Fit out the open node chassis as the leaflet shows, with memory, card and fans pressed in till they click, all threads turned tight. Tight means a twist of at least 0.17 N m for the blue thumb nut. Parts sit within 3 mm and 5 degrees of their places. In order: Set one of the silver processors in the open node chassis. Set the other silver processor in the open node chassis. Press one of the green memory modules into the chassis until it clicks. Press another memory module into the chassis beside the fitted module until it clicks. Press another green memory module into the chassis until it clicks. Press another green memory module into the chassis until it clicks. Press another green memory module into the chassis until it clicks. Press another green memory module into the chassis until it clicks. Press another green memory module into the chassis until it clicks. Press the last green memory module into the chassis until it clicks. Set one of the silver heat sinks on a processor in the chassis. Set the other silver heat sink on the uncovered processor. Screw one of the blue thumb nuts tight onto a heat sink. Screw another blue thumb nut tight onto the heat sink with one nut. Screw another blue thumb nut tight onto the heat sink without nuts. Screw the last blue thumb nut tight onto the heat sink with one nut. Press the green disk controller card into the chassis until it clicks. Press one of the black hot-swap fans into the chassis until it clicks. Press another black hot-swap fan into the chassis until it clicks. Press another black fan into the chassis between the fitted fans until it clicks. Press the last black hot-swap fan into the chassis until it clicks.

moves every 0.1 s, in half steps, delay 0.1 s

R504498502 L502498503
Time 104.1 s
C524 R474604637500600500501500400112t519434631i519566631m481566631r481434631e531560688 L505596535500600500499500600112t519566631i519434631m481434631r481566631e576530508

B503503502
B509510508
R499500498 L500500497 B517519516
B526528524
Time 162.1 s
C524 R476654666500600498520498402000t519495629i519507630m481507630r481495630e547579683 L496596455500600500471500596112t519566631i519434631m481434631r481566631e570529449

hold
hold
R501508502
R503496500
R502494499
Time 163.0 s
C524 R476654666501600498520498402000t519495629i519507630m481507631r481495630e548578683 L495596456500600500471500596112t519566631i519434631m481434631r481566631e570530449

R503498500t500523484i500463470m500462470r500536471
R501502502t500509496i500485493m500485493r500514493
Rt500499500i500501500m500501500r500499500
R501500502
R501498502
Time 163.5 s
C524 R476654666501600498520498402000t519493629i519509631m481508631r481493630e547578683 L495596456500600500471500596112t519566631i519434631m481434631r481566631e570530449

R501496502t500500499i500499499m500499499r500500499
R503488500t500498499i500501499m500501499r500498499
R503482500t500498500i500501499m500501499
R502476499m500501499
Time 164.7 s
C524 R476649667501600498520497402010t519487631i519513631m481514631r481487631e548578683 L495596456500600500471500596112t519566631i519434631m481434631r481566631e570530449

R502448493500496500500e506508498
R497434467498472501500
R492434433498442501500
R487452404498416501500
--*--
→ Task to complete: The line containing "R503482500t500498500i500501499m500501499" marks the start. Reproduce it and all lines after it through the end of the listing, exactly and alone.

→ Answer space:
R503482500t500498500i500501499m500501499
R502476499m500501499
Time 164.7 s
C524 R476649667501600498520497402010t519487631i519513631m481514631r481487631e548578683 L495596456500600500471500596112t519566631i519434631m481434631r481566631e570530449

R502448493500496500500e506508498
R497434467498472501500
R492434433498442501500
R487452404498416501500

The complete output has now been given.